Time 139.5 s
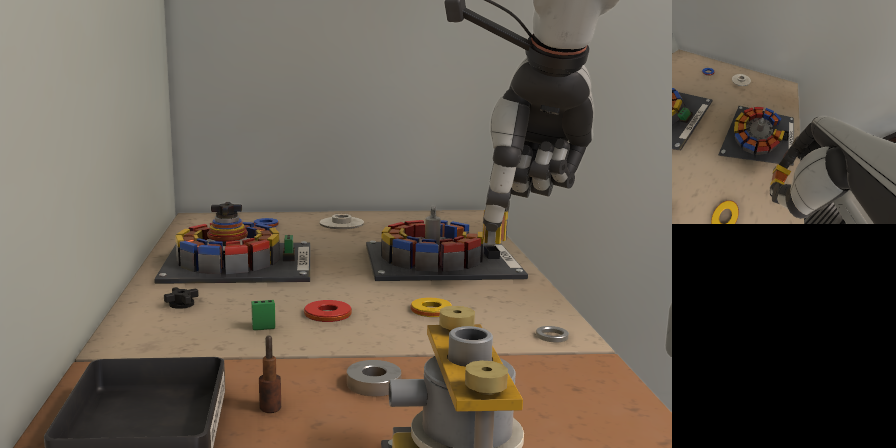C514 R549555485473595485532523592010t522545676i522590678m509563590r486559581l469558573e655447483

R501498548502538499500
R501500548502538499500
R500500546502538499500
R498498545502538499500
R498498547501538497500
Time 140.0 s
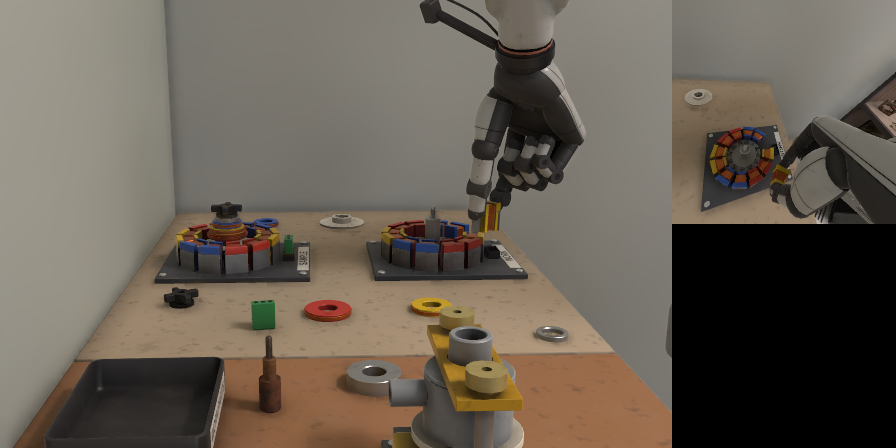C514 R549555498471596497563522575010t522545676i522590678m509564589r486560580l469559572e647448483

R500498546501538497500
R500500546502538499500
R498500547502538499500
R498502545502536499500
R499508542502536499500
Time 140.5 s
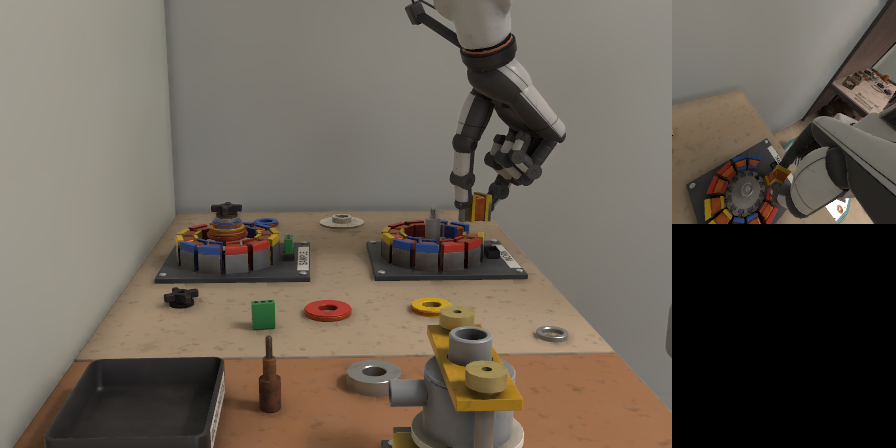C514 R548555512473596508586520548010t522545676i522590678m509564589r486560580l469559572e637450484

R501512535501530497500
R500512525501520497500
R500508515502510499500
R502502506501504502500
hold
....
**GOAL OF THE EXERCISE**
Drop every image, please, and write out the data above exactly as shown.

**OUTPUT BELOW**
Time 139.5 s
C514 R549555485473595485532523592010t522545676i522590678m509563590r486559581l469558573e655447483

R501498548502538499500
R501500548502538499500
R500500546502538499500
R498498545502538499500
R498498547501538497500
Time 140.0 s
C514 R549555498471596497563522575010t522545676i522590678m509564589r486560580l469559572e647448483

R500498546501538497500
R500500546502538499500
R498500547502538499500
R498502545502536499500
R499508542502536499500
Time 140.5 s
C514 R548555512473596508586520548010t522545676i522590678m509564589r486560580l469559572e637450484

R501512535501530497500
R500512525501520497500
R500508515502510499500
R502502506501504502500
hold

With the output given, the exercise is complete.